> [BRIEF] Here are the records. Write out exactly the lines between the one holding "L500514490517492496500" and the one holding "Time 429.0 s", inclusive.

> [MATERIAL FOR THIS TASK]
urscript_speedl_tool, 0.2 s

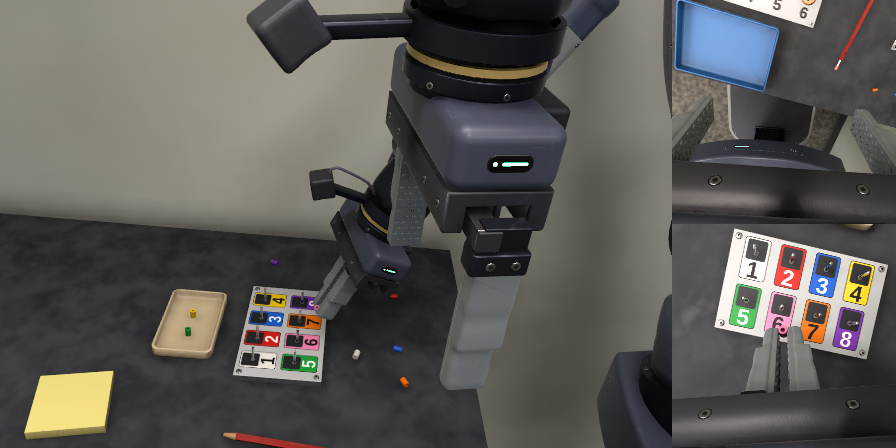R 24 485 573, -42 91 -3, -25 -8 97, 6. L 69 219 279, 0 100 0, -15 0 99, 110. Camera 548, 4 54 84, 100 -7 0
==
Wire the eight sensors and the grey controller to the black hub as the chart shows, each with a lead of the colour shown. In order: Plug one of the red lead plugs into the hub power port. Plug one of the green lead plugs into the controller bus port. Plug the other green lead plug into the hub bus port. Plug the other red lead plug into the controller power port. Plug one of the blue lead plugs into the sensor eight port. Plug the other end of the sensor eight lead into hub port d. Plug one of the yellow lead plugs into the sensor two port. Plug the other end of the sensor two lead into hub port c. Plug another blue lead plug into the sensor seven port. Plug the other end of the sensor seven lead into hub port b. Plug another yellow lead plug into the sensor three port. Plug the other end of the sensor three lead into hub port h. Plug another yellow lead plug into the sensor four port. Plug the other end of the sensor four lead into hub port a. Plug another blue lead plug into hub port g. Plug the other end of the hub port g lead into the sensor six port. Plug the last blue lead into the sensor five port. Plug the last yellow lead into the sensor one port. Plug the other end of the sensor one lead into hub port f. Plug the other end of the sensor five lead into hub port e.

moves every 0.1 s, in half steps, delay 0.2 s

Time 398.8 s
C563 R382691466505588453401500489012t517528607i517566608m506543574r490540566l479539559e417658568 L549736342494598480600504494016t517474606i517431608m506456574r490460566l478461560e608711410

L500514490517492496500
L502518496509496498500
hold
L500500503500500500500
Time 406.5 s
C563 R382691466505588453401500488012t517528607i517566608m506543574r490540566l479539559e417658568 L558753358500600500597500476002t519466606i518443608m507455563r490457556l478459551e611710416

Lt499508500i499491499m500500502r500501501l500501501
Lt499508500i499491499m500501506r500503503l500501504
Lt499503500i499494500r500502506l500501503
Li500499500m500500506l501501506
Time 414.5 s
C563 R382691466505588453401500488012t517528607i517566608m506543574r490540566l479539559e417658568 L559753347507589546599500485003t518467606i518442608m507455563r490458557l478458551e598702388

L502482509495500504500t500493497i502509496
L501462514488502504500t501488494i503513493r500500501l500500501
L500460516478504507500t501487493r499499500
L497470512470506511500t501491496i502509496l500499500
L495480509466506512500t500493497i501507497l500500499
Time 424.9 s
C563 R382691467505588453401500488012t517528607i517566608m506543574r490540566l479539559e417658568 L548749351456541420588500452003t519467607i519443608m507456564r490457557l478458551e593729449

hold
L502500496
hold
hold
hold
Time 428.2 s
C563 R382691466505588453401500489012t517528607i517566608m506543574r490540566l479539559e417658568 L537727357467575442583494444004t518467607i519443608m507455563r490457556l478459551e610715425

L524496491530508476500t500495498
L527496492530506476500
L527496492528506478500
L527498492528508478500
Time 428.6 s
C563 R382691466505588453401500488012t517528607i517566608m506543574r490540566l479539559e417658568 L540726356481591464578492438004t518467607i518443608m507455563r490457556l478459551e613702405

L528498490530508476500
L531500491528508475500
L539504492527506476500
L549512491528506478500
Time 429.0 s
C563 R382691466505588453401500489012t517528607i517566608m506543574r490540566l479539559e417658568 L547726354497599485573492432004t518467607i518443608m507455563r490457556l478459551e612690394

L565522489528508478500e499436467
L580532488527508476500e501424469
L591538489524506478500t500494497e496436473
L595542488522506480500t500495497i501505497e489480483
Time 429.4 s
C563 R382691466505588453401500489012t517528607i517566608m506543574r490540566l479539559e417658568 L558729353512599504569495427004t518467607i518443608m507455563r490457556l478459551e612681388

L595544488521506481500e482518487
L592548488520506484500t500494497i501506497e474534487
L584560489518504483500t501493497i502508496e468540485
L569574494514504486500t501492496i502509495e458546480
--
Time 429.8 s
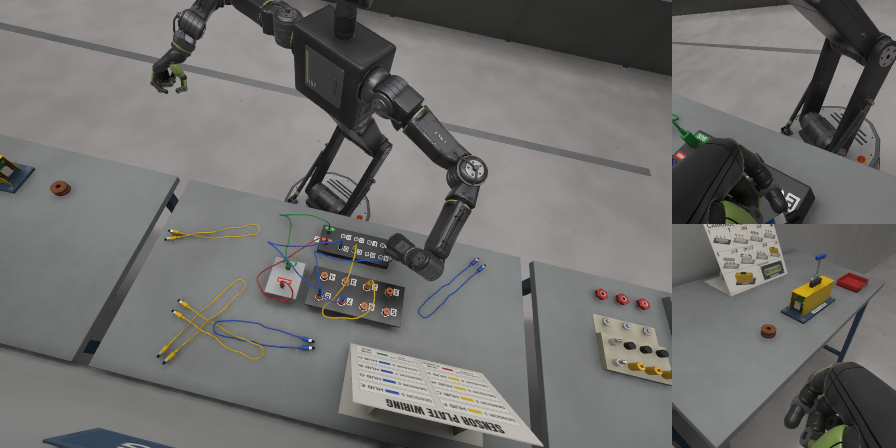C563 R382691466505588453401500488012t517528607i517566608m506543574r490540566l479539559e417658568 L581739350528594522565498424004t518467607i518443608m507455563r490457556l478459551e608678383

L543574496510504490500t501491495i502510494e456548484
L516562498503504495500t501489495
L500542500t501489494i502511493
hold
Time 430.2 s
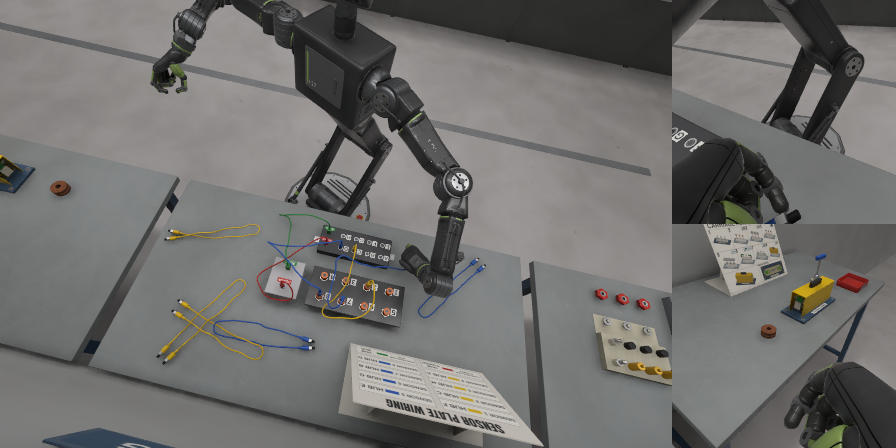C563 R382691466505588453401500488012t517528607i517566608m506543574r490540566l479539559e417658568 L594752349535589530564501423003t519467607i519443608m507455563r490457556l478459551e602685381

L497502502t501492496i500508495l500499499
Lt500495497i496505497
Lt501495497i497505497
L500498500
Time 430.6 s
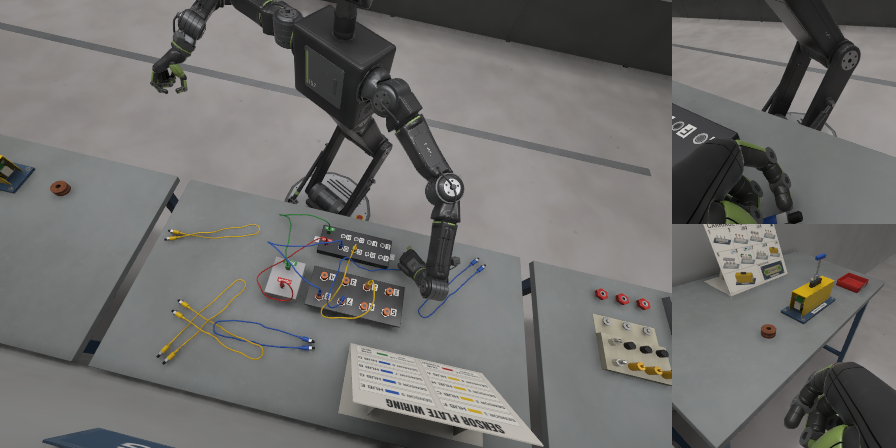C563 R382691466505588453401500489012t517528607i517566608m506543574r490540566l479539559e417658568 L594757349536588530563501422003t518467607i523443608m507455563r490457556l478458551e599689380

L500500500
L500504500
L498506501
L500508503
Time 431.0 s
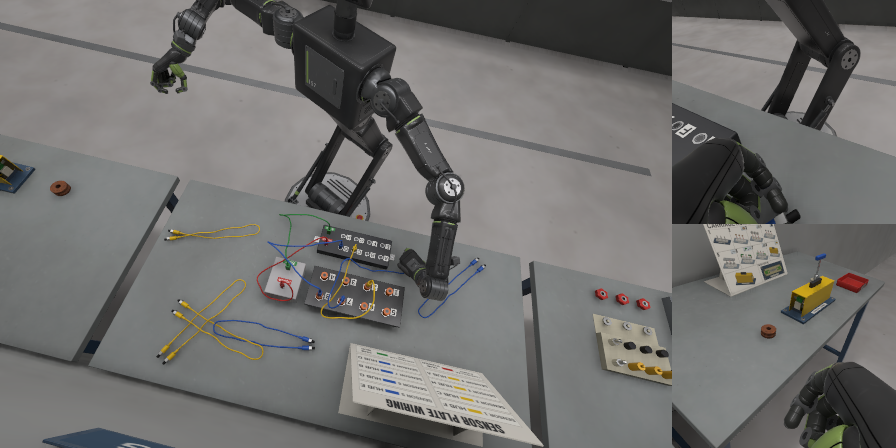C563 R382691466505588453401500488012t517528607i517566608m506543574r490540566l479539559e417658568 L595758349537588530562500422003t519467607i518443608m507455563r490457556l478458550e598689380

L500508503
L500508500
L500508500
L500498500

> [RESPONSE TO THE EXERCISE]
L500514490517492496500
L502518496509496498500
hold
L500500503500500500500
Time 406.5 s
C563 R382691466505588453401500488012t517528607i517566608m506543574r490540566l479539559e417658568 L558753358500600500597500476002t519466606i518443608m507455563r490457556l478459551e611710416

Lt499508500i499491499m500500502r500501501l500501501
Lt499508500i499491499m500501506r500503503l500501504
Lt499503500i499494500r500502506l500501503
Li500499500m500500506l501501506
Time 414.5 s
C563 R382691466505588453401500488012t517528607i517566608m506543574r490540566l479539559e417658568 L559753347507589546599500485003t518467606i518442608m507455563r490458557l478458551e598702388

L502482509495500504500t500493497i502509496
L501462514488502504500t501488494i503513493r500500501l500500501
L500460516478504507500t501487493r499499500
L497470512470506511500t501491496i502509496l500499500
L495480509466506512500t500493497i501507497l500500499
Time 424.9 s
C563 R382691467505588453401500488012t517528607i517566608m506543574r490540566l479539559e417658568 L548749351456541420588500452003t519467607i519443608m507456564r490457557l478458551e593729449

hold
L502500496
hold
hold
hold
Time 428.2 s
C563 R382691466505588453401500489012t517528607i517566608m506543574r490540566l479539559e417658568 L537727357467575442583494444004t518467607i519443608m507455563r490457556l478459551e610715425

L524496491530508476500t500495498
L527496492530506476500
L527496492528506478500
L527498492528508478500
Time 428.6 s
C563 R382691466505588453401500488012t517528607i517566608m506543574r490540566l479539559e417658568 L540726356481591464578492438004t518467607i518443608m507455563r490457556l478459551e613702405

L528498490530508476500
L531500491528508475500
L539504492527506476500
L549512491528506478500
Time 429.0 s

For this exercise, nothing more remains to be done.